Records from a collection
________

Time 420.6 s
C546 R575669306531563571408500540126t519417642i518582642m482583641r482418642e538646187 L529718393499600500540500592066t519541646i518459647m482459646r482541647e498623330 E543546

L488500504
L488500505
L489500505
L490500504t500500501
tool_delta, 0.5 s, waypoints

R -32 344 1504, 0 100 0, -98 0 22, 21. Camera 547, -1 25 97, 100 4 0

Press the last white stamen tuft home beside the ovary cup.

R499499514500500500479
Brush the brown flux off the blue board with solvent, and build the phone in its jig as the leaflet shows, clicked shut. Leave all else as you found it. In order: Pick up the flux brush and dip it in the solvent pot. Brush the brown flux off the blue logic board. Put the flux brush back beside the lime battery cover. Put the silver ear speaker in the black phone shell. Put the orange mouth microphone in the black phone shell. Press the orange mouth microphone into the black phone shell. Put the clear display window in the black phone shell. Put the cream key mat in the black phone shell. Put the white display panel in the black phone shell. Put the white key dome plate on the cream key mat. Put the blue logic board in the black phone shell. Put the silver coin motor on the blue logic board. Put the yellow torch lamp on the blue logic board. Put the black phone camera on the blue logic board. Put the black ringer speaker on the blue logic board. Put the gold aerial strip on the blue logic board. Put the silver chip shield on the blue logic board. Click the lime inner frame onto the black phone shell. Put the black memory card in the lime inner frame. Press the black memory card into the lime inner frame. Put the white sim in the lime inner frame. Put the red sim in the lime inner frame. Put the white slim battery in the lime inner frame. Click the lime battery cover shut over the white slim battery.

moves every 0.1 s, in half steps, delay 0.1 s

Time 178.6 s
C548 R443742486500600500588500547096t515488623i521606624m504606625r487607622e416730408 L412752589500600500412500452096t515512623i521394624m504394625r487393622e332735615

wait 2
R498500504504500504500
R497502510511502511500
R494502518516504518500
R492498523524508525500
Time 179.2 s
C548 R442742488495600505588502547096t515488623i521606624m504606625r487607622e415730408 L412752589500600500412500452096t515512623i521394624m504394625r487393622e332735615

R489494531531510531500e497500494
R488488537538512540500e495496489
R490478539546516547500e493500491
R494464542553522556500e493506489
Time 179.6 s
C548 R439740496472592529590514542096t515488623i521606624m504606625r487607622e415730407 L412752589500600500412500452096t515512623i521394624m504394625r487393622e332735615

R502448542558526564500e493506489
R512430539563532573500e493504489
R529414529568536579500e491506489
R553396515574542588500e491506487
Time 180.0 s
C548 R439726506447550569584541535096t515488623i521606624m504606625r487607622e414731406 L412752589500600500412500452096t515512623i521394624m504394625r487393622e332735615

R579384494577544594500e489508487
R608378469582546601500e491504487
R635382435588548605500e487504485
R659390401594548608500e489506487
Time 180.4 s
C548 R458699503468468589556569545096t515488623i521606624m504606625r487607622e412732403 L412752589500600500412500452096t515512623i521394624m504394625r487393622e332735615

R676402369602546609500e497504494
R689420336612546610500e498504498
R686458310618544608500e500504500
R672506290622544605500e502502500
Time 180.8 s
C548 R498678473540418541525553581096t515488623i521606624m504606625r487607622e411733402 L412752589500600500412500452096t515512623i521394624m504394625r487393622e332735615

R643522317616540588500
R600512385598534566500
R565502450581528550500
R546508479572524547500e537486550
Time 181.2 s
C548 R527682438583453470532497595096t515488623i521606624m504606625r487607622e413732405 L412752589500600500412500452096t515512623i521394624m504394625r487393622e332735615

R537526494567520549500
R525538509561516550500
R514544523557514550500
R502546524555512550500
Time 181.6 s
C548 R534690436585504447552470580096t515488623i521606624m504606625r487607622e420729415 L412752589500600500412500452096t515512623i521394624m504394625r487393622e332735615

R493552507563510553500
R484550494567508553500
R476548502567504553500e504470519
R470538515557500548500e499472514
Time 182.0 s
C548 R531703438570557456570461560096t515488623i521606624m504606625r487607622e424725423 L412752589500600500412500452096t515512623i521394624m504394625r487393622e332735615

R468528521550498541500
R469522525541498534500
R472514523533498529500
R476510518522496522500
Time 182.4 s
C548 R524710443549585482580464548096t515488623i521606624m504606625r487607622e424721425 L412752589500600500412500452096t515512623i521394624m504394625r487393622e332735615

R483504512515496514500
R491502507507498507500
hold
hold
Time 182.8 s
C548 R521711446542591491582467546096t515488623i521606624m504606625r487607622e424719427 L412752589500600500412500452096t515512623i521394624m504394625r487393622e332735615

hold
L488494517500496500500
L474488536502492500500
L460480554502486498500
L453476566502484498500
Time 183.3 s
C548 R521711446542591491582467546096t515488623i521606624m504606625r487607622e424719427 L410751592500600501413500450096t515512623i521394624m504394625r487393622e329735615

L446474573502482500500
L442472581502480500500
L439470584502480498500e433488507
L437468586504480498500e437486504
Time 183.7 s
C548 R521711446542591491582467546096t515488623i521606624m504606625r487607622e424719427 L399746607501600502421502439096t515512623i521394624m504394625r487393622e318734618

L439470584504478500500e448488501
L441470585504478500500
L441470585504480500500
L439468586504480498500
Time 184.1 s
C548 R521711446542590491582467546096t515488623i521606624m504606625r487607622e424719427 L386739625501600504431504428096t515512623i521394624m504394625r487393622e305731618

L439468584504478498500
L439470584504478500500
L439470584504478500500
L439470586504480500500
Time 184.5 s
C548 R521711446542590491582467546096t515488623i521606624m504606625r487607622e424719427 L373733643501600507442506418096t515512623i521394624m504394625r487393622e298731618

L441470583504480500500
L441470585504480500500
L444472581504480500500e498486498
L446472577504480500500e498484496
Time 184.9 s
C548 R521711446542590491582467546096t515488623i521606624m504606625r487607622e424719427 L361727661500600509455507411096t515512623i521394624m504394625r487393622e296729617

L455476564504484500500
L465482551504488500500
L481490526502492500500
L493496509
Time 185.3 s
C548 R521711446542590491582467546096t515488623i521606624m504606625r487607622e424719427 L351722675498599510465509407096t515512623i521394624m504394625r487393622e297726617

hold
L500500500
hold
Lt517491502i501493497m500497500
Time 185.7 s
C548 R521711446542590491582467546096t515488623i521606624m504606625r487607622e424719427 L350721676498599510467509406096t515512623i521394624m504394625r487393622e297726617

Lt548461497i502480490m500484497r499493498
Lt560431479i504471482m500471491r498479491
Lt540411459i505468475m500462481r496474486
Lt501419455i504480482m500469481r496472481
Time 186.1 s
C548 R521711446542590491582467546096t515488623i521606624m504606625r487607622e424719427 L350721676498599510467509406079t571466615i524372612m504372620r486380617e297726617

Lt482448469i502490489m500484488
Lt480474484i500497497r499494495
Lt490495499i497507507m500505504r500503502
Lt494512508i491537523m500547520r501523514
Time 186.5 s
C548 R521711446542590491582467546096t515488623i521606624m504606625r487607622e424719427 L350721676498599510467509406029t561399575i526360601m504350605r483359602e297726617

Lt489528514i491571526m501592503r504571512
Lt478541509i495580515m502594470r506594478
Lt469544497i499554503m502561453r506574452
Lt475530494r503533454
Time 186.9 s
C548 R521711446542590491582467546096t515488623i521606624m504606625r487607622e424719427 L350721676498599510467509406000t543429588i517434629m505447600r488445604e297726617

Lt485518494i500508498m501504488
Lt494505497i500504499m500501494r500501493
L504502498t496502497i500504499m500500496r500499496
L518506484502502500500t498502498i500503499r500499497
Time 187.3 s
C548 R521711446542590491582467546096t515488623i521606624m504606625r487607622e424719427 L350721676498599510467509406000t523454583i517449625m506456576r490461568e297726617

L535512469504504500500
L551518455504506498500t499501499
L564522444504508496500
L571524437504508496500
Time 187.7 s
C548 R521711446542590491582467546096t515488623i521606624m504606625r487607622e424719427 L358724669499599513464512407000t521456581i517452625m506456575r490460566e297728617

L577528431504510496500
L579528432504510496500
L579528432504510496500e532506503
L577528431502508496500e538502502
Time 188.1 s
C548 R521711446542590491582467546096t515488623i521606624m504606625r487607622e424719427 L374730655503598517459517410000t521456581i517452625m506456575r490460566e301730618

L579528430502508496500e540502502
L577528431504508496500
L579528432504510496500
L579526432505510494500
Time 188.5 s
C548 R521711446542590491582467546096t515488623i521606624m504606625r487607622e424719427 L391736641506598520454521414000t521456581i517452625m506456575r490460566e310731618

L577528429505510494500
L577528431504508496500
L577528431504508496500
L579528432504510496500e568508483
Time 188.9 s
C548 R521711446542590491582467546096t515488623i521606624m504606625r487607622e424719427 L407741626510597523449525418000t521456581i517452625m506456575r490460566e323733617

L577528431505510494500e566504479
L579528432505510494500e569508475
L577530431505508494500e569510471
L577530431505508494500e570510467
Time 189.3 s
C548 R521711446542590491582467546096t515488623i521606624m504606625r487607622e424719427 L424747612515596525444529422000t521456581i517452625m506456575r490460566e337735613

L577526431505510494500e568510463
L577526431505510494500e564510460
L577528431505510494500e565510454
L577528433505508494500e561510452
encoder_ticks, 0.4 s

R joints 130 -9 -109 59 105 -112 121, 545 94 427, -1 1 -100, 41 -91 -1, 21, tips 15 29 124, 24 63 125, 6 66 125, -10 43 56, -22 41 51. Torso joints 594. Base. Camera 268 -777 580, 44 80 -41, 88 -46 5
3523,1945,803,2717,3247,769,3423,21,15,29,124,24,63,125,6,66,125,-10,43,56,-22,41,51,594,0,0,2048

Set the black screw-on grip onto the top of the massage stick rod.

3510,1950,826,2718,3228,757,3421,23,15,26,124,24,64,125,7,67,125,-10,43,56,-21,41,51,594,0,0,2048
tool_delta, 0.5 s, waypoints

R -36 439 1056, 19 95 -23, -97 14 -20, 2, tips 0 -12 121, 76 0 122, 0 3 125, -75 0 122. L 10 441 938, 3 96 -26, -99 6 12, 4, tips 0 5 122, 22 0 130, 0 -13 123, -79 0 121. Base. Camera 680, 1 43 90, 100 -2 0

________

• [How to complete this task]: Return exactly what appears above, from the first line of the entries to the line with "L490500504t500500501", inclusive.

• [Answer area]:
Time 420.6 s
C546 R575669306531563571408500540126t519417642i518582642m482583641r482418642e538646187 L529718393499600500540500592066t519541646i518459647m482459646r482541647e498623330 E543546

L488500504
L488500505
L489500505
L490500504t500500501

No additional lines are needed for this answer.